Nazionalizzazioni nell’antico gergo socialista, Partecipazioni statali nella vecchia denominazione democristiana. Nessuno ne parla, ma l’idea comincia a serpeggiare. Sprofonda l’occupazione, la produzione industriale, il reddito nazionale. Il Coronavirus ha devastato con le spaventose ricadute economiche la già malandata struttura produttiva italiana.
Giuseppe Conte ha cercato di correre ai ripari con tre decreti legge: Liquidità, Cura Italia e Crescita.
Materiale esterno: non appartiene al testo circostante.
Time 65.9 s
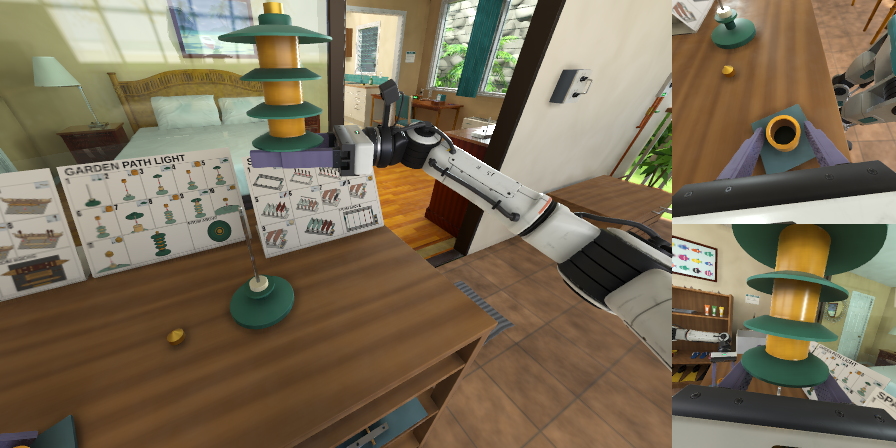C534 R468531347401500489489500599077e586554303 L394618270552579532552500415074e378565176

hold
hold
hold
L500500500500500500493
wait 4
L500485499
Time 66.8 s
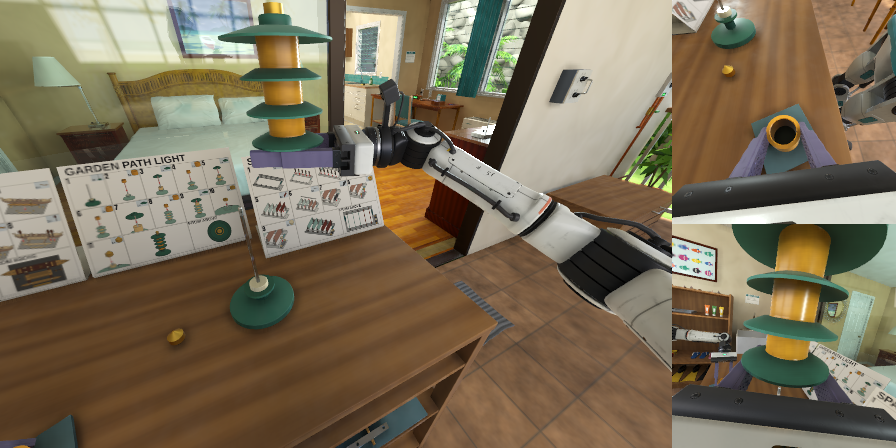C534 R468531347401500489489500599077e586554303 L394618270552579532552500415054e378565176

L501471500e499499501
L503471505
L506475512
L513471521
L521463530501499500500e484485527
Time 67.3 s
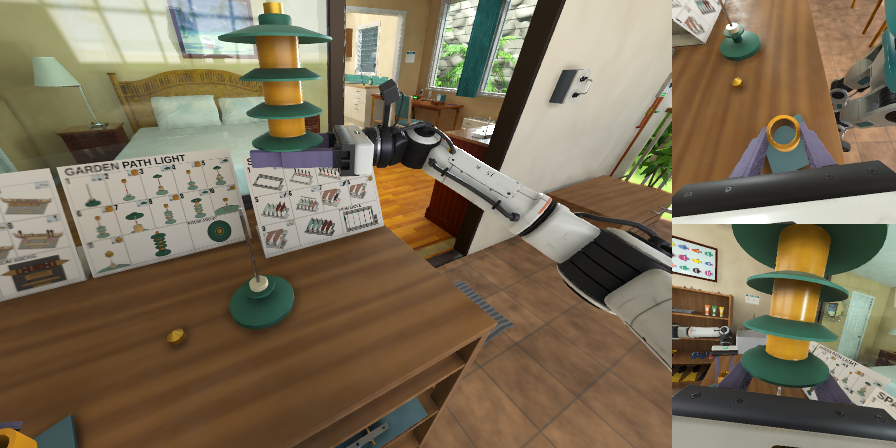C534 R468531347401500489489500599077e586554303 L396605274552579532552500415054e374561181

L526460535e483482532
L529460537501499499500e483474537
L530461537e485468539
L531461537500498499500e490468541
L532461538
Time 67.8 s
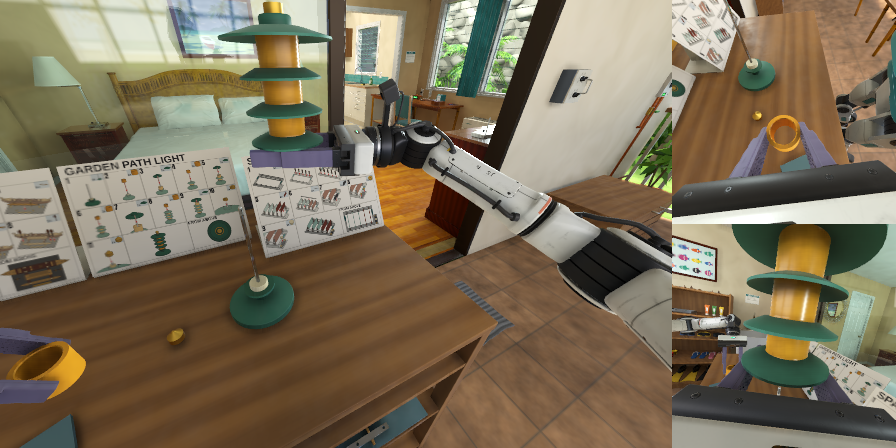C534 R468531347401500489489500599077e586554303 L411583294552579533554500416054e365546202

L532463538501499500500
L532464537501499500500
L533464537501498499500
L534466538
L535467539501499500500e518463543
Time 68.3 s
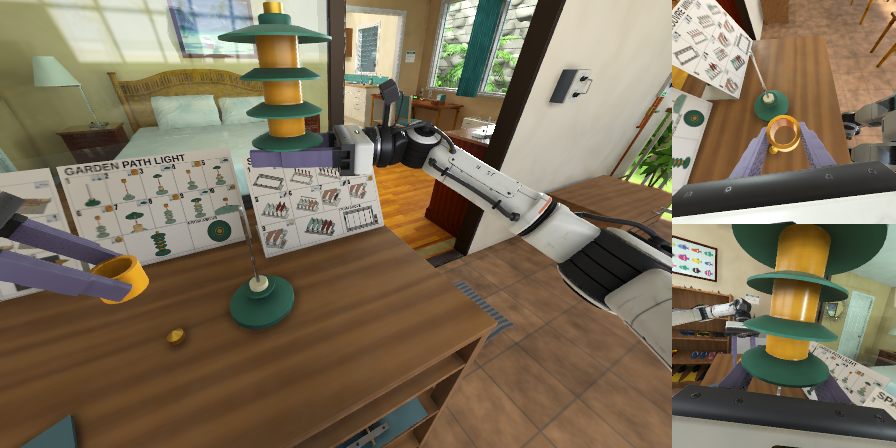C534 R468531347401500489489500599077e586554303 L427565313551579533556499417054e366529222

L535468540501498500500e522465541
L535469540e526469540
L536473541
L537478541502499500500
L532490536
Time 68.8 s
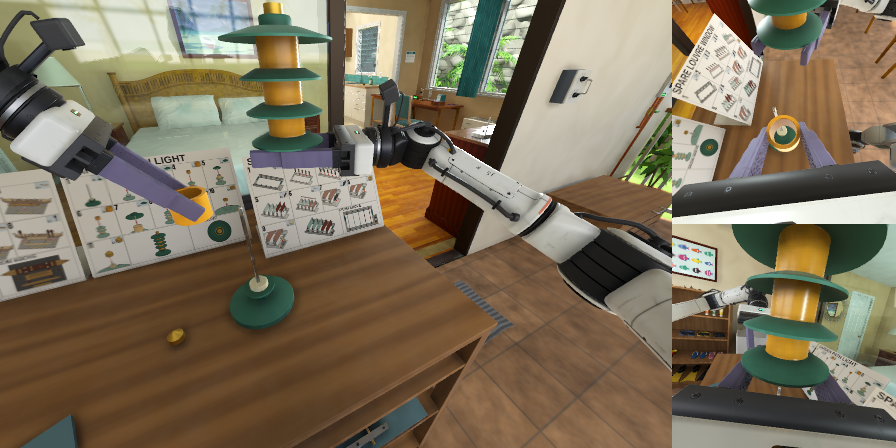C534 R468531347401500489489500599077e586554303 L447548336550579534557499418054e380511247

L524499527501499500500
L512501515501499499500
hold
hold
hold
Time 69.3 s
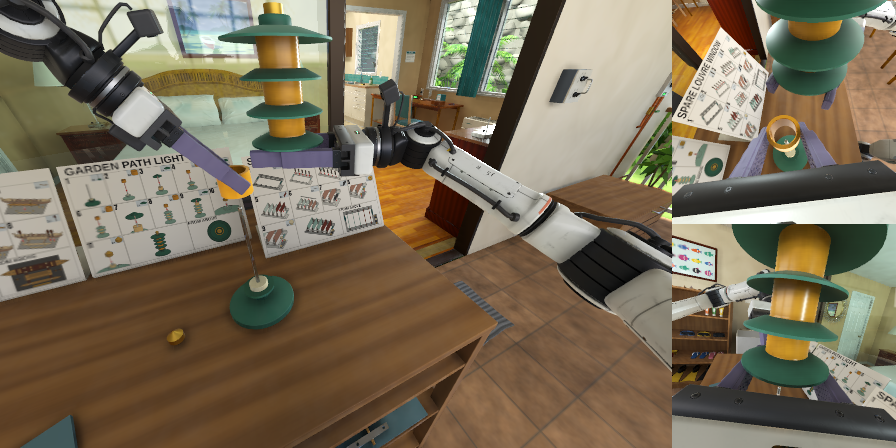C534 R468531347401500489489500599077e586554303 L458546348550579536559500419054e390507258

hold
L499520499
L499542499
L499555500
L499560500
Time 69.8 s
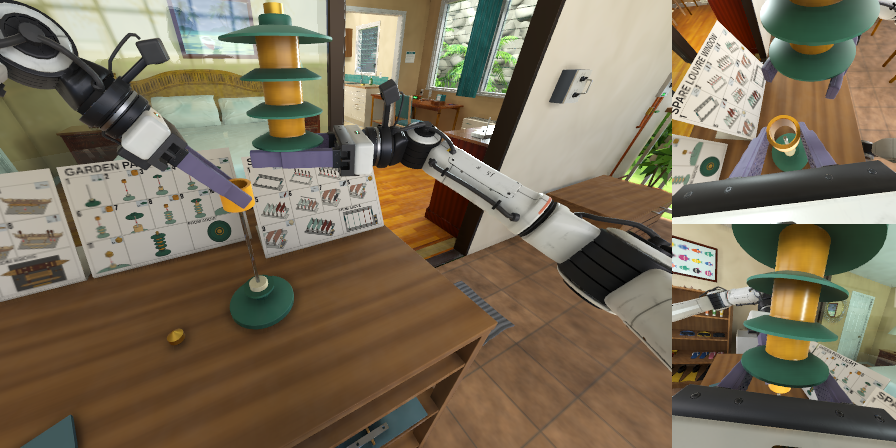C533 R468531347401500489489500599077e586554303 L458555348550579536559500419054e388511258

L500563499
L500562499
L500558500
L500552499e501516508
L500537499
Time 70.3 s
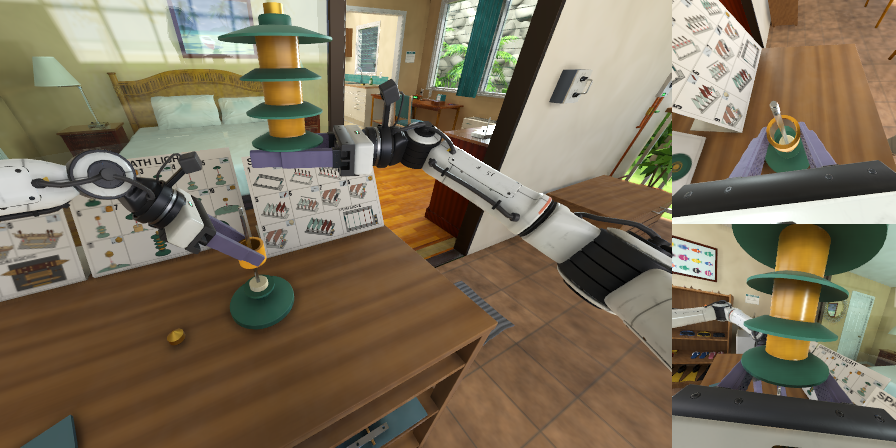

Il presidente del Consiglio ha stanziato oltre 80 miliardi di euro, in gran parte in deficit, per aiutare milioni di cittadini disoccupati o col lavoro dimezzato: sussidi, indennità di disoccupazione, Reddito di emergenza, cassa integrazione normale, straordinaria e in deroga. L’assistenza è importante per tamponare l’emergenza sociale, ma senza investimenti è impossibile garantire il futuro: la ripresa dell’occupazione e dell’economia.
Per cento motivi diversi (soffocante burocrazia, imprese a corto di liquidità, clima generale di sfiducia) quasi nessuno investe più. L’autunno fa paura, l’Italia rischierà il crac quando si esaurirà la fontanella dei sussidi pubblici a pioggia.
Eppure i capitali per investire ci sono: i risparmiatori tengono bloccati nei conti correnti bancari circa 1.400 miliardi di euro, molti imprenditori fanno lo stesso, il Tesoro piazza centinaia di miliardi di euro in Btp e Bot sui mercati (una buona parte fortunatamente acquistati dalla Banca centrale europea) ma gli investimenti per creare sviluppo e lavoro sono ben pochi.
Conte ha annunciato un grande confronto con le opposizioni, i sindacati e le imprese su un «Progetto di Rinascita dell’Italia». Il nome è ambizioso e impegnativo. Si vedrà di cosa si tratta negli Stati Generali programmati a Villa Pamphili a Roma, ma gli stessi alleati del governo giallo-rosso (Pd, M5S, Italia Viva, Leu) non sembrano crederci molto. Gli scontri interni sono continui. Nicola Zingaretti, in particolare, ha chiesto a Conte una svolta, «un salto di qualità». Il segretario del Pd chiede di «cambiare tutto e costruire un nuovo modello di sviluppo».
Le misure finora definite per la ripresa non sono certo entusiasmanti. Gli incentivi ambientali per l’acquisto delle biciclette o quelli fiscali per la riqualificazione ecologica degli immobili sono provvedimenti importanti, ma non hanno né la potenza politica né quella quantitativa per la «Rinascita dell’Italia».
Negli anni ‘Cinquanta prima le Partecipazioni statali volute da Amintore Fanfani, poi negli anni ‘Sessanta le nazionalizzazioni imposte da Pietro Nenni (come quella dell’energia elettrica) diedero una identità alla strategia riformista della Dc e del Psi. I grandi investimenti pubblici furono determinanti, fecero da traino allo straordinario sviluppo dell’industria e dell’economia italiana. L’Iri era presente in settori centrali: autostrade, grandi opere, telefonia, siderurgia, cantieristica, auto, assicurazioni, banche, trasporto aereo e marittimo. L’Eni presidiava la petrolchimica. La riforma agraria e i piani di edilizia pubblica diedero una risposta alle fondamentali esigenze di vita. «Case, scuole, ospedali» era il motto di Nenni e di Saragat. Con i fondi pubblici si costruirono «case, scuole, ospedali». Poi arrivarono altre fondamentali riforme: il divorzio, l’aborto, la scuola media unica, l’università di massa, lo Statuto dei lavoratori, le pensioni sociali. Sviluppo, benessere, un forte stato sociale garantirono libertà e diritti nell’uguaglianza.
Conte ha messo un piede nelle nazionalizzazioni: l’Alitalia, la ex Ilva di Taranto. Ma, come nel caso del precedente salvataggio del Monte dei Paschi di Siena (e successivamente di altre banche di minor rilievo) sono decisioni subite più che volute: decise per evitare la bancarotta di importanti imprese italiane.
Servirebbe invece una strategia per una economia ecosostenibile imperniata sulle nazionalizzazioni-Partecipazioni statali. Una strategia finalizzata a un nuovo modello di sviluppo basato sulle tecnologie digitali, sulle grandi infrastrutture viarie e di riassetto idro-geologico del territorio, sul binomio scuola-sanità. Se il capitale pubblico dà il là i risparmiatori italiani sicuramente sarebbero invogliati ad investire. Del resto sia la Bce di Christine Lagarde sia la commissione europea di Ursula von der Leyen hanno messo economia verde e innovazione al centro dei piani d’investimento per la ricostruzione della Ue post Covid-19.